Le commissaire divisionnaire (H) Olivier DAMIEN, ancien syndicaliste et Président du syndicat des commissaires est un ami du SDPM, et nous livre sa tribune afin d'enrichir le débat.

Nous ne sommes pas totalement en phase avec son point de vue, néanmoins celui-ci est particulèrement riche et mérite d'être publié et discuté. Par ailleurs, nous saluons le positionnement de M. DAMIEN qui a toujours été favorable à l'essor des polices municipales, auxquelles il fait confiance, et à une coproduction intelligente de la sécurité publique.

Plus précisément, si nous ne sommes pas défavorables, en substance, à un accroissement des compétences des agents de police municipale - ce qui fait partie de notre cahier de revendications - il faut constater que nous avançons à petits pas, et que nous devons privilégier des priorités.

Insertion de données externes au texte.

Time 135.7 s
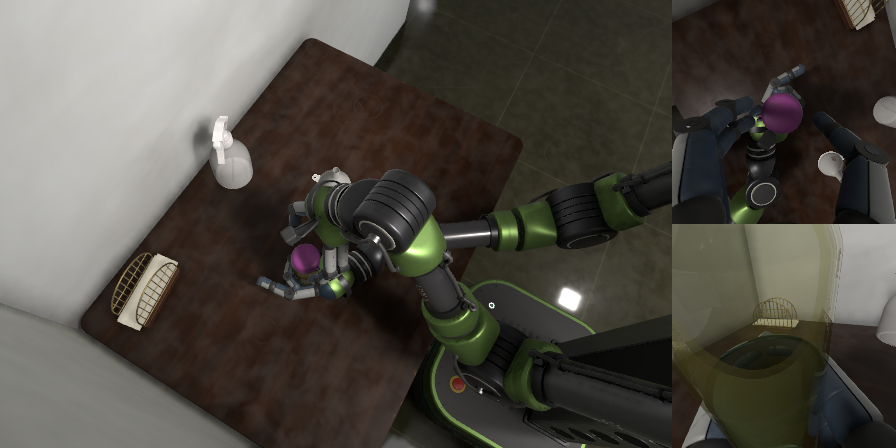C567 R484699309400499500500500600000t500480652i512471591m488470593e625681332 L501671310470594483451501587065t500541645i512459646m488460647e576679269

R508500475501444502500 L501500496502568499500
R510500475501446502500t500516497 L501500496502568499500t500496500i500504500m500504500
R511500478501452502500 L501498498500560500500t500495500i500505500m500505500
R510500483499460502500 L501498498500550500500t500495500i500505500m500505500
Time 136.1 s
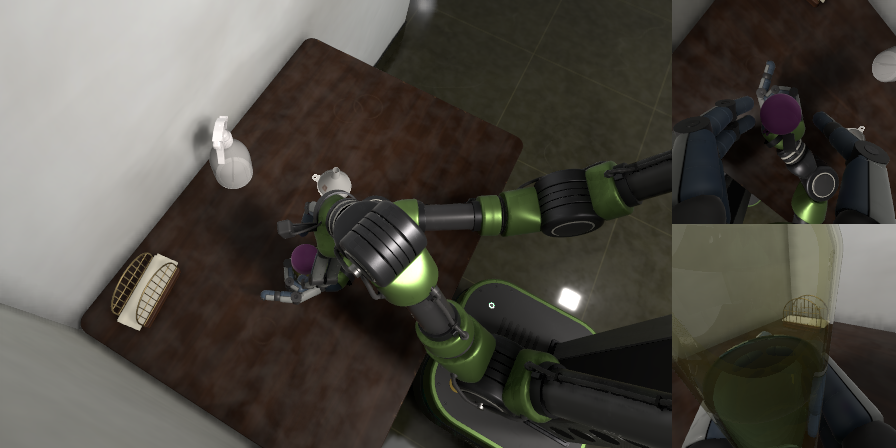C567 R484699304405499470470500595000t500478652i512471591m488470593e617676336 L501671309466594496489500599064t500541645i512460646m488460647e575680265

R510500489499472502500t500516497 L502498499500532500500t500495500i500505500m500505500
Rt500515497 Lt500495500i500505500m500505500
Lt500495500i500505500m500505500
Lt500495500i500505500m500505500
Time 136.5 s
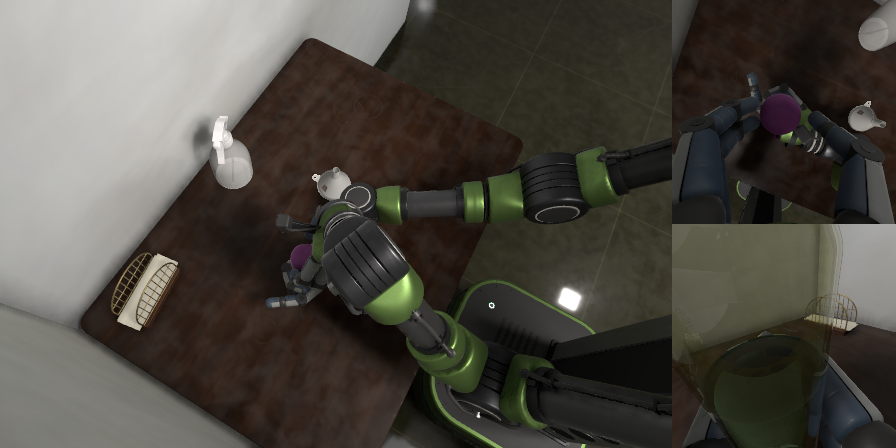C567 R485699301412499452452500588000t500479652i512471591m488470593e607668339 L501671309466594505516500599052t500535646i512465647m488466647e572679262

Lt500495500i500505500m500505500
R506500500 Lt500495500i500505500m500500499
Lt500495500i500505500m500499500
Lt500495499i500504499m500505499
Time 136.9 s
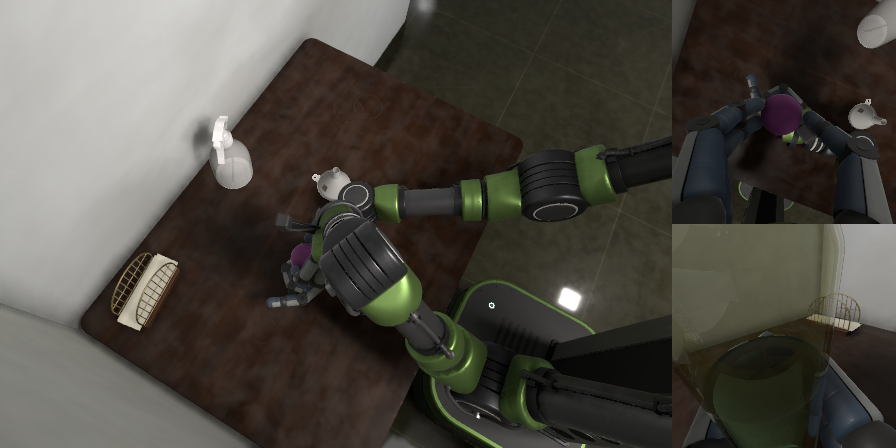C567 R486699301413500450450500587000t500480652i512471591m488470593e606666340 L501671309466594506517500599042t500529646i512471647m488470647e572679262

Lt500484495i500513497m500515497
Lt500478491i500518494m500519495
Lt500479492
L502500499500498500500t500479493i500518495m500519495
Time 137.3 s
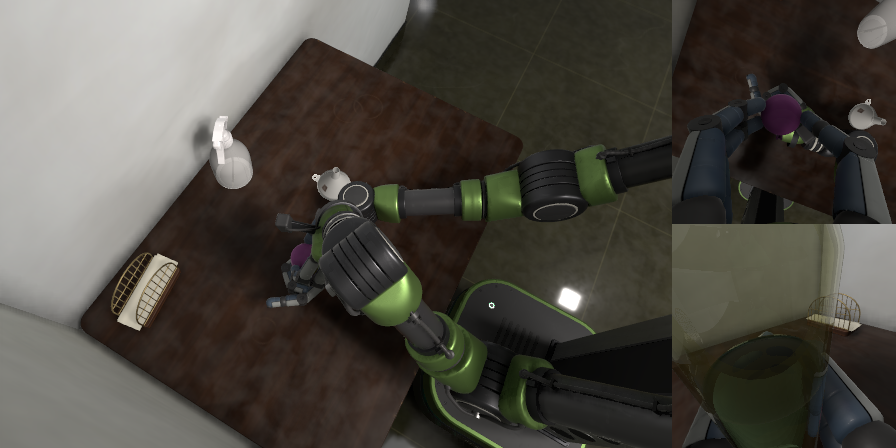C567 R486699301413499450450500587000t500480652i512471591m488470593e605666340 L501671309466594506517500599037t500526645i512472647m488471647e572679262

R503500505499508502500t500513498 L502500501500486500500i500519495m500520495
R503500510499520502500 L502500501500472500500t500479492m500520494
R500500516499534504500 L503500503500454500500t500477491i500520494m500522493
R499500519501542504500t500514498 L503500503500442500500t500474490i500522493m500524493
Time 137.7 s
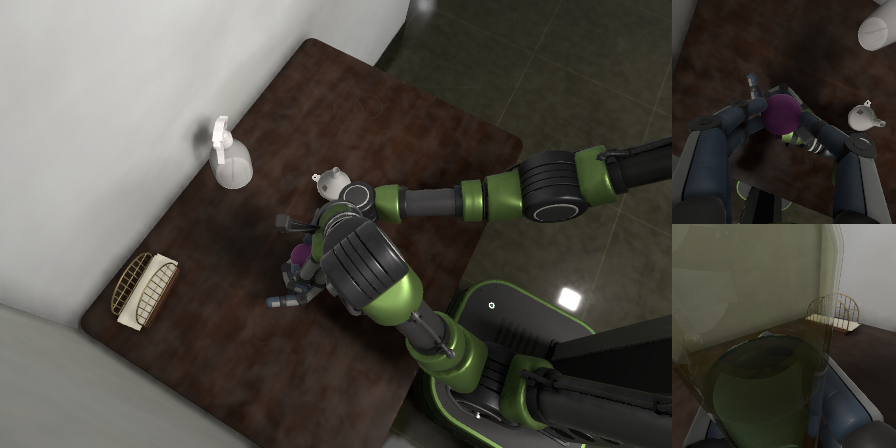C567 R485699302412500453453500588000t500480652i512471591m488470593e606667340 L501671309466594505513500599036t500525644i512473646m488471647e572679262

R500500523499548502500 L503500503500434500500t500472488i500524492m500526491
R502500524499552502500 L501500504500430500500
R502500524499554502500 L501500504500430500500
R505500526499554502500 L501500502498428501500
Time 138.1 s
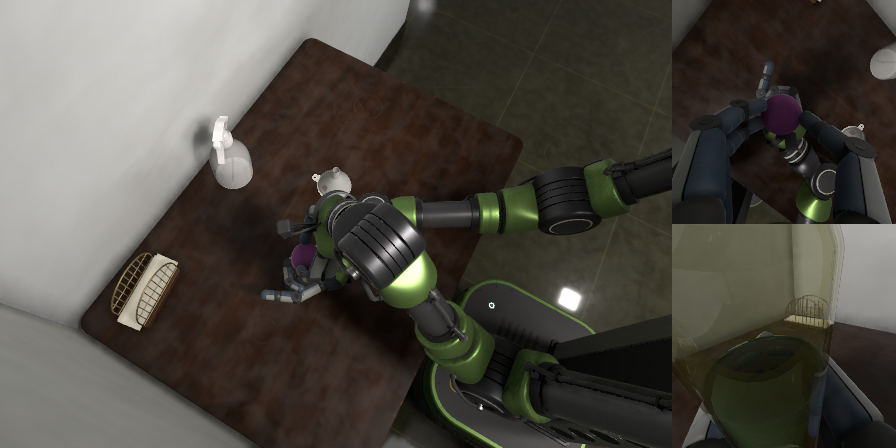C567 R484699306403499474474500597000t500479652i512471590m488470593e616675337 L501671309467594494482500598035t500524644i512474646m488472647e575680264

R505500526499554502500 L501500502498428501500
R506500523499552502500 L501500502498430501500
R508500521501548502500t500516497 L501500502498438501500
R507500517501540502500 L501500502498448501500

Ainsi, pour notre part, et en l'état des discussions, nous estimons qu'aux rang des priorités figurent l'armement généralisé et le volet social (acquis lors des discussions sur le projet de Loi retraite, qui doit être mis en application) l'accès aux fichiers de manière directe et simplifiée, qui nous paraît important. Il doit être aussi mis sur la table la question du maintien et du rétablissement de l'ordre : en théorie, le rassemblement de personnes, organisé ou non, échappe légalement aux prérogatives des agents de police municipale. Or, la par la force de la réalité du terrain, les agents de police municipale sont confrontés de plus en plus aux "violences urbaines" qui relèvent de ces dispositions légales (art. 431-3 du CP).

Nous nous rencontrerons donc, M. DAMIEN et le SDPM, autour d'un débat sur le thème de la coproduction de sécurité.